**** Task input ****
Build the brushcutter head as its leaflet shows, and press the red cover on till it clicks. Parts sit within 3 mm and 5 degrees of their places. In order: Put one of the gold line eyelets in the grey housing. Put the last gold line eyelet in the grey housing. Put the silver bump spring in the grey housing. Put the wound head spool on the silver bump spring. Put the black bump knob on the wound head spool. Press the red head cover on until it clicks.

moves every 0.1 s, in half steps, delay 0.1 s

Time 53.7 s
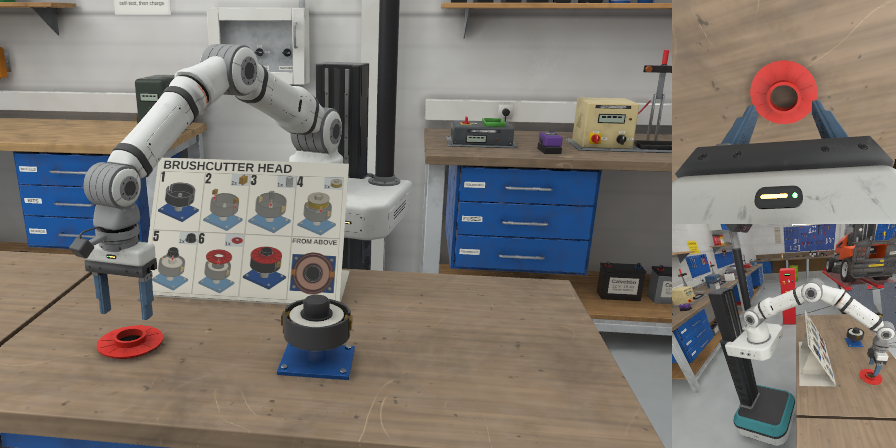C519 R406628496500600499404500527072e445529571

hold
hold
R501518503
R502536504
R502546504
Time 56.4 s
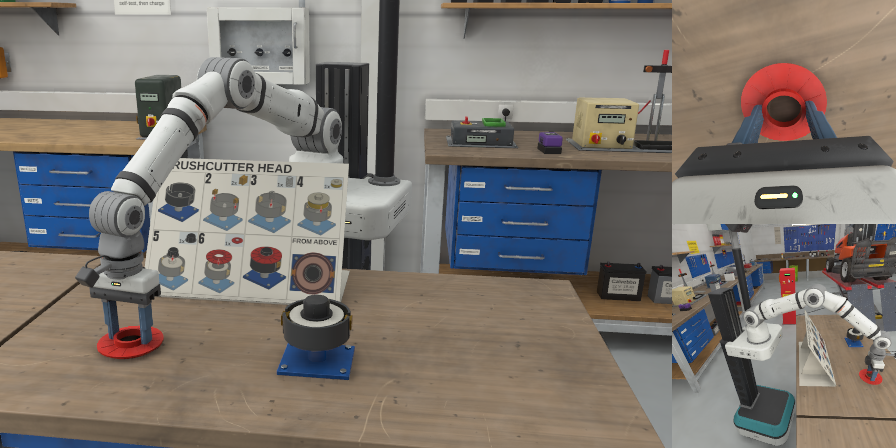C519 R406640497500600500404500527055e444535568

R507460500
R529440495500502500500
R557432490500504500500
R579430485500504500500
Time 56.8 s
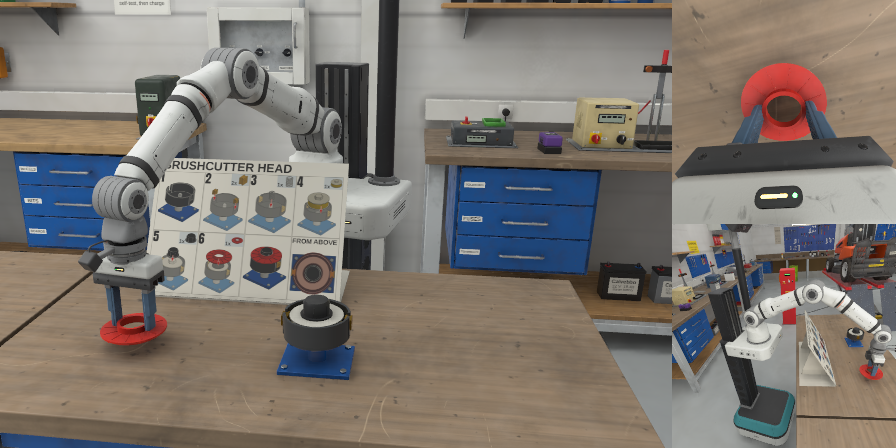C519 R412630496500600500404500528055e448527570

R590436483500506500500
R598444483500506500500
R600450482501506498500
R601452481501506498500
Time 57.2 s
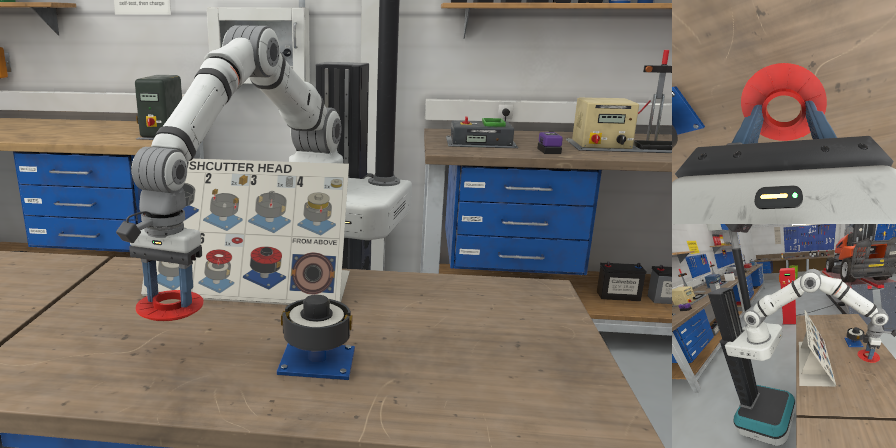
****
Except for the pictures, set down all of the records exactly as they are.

Build the brushcutter head as its leaflet shows, and press the red cover on till it clicks. Parts sit within 3 mm and 5 degrees of their places. In order: Put one of the gold line eyelets in the grey housing. Put the last gold line eyelet in the grey housing. Put the silver bump spring in the grey housing. Put the wound head spool on the silver bump spring. Put the black bump knob on the wound head spool. Press the red head cover on until it clicks.

moves every 0.1 s, in half steps, delay 0.1 s

Time 53.7 s
C519 R406628496500600499404500527072e445529571

hold
hold
R501518503
R502536504
R502546504
Time 56.4 s
C519 R406640497500600500404500527055e444535568

R507460500
R529440495500502500500
R557432490500504500500
R579430485500504500500
Time 56.8 s
C519 R412630496500600500404500528055e448527570

R590436483500506500500
R598444483500506500500
R600450482501506498500
R601452481501506498500
Time 57.2 s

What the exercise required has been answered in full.